ワンストップビジネスセンター 18日に仙台店オープン 東北へ初進出
全国30拠点でバーチャルオフィス「ワンストップビジネスセンター」を展開し、起業支援を行う、ワンストップビジネスセンター(東京都港区)は、起業家・副業家の支援を目的として、6月18日に「ワンストップビジネスセンター 仙台店」(仙台市青葉区)をオープンした。仙台店はワンストップビジネスセンターの東北への初進出となる。仙台をビジネスの拠点として事業活動を行いたい事業主のニーズに応えていくとした。

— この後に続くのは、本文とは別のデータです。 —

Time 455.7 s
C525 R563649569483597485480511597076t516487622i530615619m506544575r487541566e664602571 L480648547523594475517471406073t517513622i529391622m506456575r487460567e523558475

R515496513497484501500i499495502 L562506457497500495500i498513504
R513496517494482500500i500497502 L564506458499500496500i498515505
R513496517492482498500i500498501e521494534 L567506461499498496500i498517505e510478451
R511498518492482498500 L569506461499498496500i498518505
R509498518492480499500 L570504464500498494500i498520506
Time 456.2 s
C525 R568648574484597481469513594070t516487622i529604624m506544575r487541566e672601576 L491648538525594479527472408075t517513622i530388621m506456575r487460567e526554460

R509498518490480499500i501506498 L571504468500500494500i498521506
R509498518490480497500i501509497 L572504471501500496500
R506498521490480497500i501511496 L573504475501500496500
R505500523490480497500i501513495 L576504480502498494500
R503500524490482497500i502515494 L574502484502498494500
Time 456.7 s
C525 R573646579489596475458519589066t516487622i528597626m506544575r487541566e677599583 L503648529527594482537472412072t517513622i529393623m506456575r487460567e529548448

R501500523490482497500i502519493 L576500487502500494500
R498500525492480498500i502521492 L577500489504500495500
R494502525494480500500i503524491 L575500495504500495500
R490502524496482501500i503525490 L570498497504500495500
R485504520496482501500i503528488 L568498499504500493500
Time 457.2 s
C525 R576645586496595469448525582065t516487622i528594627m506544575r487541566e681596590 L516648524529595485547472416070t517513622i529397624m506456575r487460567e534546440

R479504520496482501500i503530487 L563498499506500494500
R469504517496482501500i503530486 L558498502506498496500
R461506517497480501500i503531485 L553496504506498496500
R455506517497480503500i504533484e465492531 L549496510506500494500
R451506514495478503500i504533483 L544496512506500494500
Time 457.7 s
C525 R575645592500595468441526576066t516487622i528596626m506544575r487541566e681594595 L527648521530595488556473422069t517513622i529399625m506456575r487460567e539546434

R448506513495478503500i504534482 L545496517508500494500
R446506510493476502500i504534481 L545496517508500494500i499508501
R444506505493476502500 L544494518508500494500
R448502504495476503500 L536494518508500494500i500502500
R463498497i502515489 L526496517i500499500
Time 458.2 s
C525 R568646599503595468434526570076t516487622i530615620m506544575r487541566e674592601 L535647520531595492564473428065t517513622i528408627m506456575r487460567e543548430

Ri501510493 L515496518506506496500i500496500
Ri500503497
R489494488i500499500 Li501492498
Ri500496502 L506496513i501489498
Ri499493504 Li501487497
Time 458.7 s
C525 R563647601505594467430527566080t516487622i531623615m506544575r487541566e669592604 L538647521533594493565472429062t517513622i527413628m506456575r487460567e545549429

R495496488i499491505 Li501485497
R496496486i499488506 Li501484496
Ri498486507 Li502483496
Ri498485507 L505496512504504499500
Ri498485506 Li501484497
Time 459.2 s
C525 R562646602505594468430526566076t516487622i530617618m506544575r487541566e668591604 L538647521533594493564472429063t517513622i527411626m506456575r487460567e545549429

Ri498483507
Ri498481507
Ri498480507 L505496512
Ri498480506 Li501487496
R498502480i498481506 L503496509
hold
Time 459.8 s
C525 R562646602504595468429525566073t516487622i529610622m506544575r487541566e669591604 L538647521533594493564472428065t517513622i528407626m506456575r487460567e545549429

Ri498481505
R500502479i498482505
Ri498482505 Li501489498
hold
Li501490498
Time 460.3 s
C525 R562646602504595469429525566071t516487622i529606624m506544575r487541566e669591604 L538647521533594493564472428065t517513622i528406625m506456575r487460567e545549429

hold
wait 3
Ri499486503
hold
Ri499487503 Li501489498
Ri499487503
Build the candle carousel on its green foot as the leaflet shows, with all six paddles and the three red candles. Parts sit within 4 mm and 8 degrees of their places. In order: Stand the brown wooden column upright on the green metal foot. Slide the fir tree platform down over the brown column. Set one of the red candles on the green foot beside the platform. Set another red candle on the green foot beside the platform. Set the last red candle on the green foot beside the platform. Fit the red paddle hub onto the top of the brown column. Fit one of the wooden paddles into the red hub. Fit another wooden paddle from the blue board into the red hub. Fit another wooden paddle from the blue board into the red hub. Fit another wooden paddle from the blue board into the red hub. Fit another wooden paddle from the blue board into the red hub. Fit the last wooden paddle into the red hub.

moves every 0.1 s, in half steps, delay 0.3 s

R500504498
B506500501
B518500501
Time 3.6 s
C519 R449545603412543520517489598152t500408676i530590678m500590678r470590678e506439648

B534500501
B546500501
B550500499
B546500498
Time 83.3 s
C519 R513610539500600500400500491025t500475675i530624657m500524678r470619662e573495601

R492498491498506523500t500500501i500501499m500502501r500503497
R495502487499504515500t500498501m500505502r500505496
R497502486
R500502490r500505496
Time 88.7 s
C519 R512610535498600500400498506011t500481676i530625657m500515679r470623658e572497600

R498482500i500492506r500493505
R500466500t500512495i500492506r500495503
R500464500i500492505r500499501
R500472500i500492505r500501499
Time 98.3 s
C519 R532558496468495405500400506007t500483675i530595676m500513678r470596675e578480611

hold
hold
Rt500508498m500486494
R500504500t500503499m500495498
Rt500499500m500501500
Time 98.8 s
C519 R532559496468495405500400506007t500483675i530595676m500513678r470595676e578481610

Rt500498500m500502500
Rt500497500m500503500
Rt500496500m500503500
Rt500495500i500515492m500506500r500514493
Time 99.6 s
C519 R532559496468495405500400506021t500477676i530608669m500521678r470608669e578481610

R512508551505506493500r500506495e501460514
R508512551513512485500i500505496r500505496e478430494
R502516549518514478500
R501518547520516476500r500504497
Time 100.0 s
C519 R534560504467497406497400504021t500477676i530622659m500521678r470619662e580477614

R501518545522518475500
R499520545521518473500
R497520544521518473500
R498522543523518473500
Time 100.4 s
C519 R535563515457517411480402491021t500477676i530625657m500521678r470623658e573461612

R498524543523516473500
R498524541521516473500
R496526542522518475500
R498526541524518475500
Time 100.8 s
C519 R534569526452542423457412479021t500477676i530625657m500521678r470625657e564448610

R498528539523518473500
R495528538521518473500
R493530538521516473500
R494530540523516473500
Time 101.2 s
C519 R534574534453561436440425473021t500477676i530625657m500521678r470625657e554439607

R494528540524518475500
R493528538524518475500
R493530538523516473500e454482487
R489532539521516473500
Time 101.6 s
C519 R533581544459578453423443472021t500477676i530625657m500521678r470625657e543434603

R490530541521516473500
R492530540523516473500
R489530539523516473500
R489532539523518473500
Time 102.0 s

拠点では法人登記利用が可能な住所利用、会議室利用、郵便保管・転送、電話番号のご契約・電話対応業務などを始め、各種オプションサービス(ホームページ制作サービスやオリジナルのファックス番号の取得など)が利用できる。初期投資やランニングコストに悩みがちなスタート段階のフリーランサー、副業家、スタートアップ事業者がローコスト・ローリスクで事業を始める支援となる。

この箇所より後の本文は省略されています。